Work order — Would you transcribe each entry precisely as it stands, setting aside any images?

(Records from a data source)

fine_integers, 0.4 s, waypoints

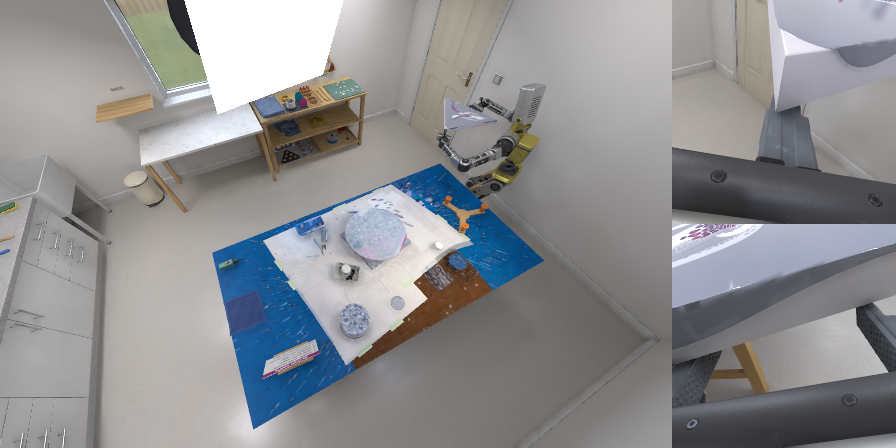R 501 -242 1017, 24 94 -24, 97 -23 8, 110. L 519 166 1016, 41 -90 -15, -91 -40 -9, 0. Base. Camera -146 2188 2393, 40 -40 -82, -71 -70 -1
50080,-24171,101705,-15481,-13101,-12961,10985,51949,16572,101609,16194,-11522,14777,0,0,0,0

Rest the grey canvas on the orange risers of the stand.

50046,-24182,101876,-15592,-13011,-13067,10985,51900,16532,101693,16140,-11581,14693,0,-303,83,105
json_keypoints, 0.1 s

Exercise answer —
fine_integers, 0.4 s, waypoints

R 501 -242 1017, 24 94 -24, 97 -23 8, 110. L 519 166 1016, 41 -90 -15, -91 -40 -9, 0. Base. Camera -146 2188 2393, 40 -40 -82, -71 -70 -1
50080,-24171,101705,-15481,-13101,-12961,10985,51949,16572,101609,16194,-11522,14777,0,0,0,0

Rest the grey canvas on the orange risers of the stand.

50046,-24182,101876,-15592,-13011,-13067,10985,51900,16532,101693,16140,-11581,14693,0,-303,83,105
json_keypoints, 0.1 s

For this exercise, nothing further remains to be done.